Security across the curriculum and beyond

Society's dependency on information technology has drastically outpaced educational curricula and the opportunities that universities and higher education institutes provide to students from both technical (e.g., computer engineering, computer science) and non-technical majors. To increase the opportunities for all students to learn how protect themselves as individuals and others as professionals from numerous cyber threats the focus of this work is to identify gaps in engineering curricula and present novel approaches to fulfill the growing and diverse needs of cyber security education.
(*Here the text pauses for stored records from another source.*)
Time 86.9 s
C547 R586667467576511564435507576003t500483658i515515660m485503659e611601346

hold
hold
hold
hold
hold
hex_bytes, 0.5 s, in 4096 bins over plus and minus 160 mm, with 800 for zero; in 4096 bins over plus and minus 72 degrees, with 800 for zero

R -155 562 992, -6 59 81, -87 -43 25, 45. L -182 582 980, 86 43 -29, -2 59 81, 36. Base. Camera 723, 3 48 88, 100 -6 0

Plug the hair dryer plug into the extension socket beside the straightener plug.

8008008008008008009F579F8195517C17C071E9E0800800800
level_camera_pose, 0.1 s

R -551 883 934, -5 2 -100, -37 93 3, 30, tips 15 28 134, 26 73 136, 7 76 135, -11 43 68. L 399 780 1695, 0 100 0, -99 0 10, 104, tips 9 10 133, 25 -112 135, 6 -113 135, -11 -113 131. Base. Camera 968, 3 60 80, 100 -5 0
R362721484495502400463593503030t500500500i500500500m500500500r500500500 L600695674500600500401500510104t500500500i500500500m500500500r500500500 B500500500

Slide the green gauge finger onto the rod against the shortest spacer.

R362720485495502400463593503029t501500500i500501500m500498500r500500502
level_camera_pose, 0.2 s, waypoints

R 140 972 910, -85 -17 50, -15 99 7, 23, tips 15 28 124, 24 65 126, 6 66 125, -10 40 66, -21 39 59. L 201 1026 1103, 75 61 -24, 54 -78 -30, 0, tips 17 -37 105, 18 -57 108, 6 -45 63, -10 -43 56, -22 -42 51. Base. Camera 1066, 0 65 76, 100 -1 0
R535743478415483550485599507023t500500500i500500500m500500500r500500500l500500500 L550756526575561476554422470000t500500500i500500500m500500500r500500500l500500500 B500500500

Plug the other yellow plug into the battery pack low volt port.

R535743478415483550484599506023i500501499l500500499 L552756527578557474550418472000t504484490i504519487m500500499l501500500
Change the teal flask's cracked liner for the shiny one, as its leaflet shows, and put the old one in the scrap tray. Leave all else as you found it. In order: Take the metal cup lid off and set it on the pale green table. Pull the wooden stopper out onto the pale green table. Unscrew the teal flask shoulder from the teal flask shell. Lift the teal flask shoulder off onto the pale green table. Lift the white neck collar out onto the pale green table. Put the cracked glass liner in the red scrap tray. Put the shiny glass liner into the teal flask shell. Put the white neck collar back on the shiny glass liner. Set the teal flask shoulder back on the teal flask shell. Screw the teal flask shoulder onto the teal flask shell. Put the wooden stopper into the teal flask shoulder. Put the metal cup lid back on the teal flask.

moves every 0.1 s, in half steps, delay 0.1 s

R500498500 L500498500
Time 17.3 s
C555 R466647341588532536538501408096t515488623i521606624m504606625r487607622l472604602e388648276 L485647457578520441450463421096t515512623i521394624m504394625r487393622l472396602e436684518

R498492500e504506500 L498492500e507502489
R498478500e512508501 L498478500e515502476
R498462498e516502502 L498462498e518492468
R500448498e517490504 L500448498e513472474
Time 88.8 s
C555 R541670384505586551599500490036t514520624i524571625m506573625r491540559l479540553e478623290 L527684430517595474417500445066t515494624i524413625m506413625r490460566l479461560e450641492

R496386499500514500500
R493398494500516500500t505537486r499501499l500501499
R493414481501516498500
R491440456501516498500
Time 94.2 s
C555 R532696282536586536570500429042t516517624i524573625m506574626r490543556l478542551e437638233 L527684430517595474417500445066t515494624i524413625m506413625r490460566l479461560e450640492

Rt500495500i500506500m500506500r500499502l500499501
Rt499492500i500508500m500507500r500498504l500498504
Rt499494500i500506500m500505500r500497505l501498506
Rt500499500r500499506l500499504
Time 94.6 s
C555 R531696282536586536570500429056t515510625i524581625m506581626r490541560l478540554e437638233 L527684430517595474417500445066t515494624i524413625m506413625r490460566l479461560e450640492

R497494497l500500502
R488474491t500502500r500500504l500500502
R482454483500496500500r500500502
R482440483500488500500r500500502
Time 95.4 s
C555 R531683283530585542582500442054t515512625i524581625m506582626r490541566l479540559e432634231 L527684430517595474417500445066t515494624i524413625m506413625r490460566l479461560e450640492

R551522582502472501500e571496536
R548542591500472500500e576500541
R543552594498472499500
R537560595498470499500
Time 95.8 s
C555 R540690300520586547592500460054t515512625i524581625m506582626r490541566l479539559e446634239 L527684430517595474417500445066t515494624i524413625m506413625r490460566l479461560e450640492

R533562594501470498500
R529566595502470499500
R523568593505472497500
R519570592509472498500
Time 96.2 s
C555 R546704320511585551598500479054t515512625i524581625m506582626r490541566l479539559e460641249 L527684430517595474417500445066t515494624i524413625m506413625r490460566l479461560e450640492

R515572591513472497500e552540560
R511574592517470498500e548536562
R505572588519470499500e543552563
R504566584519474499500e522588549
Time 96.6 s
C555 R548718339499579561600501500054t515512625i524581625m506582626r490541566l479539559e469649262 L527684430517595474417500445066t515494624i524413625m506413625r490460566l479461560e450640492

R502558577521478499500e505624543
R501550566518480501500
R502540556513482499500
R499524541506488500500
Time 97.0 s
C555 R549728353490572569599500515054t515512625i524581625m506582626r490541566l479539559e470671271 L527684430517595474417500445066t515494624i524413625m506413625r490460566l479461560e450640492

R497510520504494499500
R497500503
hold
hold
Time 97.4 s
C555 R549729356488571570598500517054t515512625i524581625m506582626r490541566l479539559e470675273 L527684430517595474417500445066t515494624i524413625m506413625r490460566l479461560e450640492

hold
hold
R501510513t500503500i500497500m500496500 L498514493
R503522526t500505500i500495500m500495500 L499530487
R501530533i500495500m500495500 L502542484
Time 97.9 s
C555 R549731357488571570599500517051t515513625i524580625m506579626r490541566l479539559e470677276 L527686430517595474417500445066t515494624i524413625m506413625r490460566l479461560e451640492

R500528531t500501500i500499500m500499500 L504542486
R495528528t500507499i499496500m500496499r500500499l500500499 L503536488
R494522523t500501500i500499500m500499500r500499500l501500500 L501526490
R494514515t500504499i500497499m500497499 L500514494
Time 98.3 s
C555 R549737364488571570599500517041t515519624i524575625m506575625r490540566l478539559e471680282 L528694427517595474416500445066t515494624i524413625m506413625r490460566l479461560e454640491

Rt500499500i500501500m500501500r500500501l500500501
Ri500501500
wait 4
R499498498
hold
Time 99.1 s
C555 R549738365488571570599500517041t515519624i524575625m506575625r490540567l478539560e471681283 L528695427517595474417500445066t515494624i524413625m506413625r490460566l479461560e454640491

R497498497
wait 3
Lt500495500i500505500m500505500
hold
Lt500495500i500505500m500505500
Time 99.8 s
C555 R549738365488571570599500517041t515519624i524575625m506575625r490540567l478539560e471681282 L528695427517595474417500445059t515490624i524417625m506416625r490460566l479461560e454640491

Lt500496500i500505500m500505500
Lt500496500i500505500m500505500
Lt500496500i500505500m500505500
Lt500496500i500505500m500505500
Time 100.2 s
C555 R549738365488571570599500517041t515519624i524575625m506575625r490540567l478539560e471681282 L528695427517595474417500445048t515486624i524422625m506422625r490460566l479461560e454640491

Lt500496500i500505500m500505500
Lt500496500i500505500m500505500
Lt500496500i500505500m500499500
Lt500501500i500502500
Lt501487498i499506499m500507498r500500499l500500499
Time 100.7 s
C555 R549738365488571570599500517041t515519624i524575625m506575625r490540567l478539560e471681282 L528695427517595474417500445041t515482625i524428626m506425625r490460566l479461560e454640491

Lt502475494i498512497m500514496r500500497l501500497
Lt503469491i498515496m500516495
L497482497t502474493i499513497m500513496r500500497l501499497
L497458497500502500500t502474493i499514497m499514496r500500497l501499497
The overall objective of this paper is to make security education accessible, relevant, and tangible across educational curricula, as well as to provide the framework to extend these efforts beyond university classrooms and into community colleges and high schools. While the predominant focus, research, and innovative practices in the area of cyber security have focused on technical students at the university level, this work instead concentrates on the demographic of students that desire to learn about cyber security without having to major in computer engineering, for example. In this paper we present a three-tiered framework that provides breadth and depth to security education across multiple education levels. This all-encompassing framework for security education includes providing (1) formal literacy-based training for students of all backgrounds, (2) inquiry-based learning through security- and technically-focused student groups and activities, and (3) classical technical·based initiatives. For each of these respective areas, previous research and efforts are discussed as well as the innovative practices that we have developed to address identified educational gaps.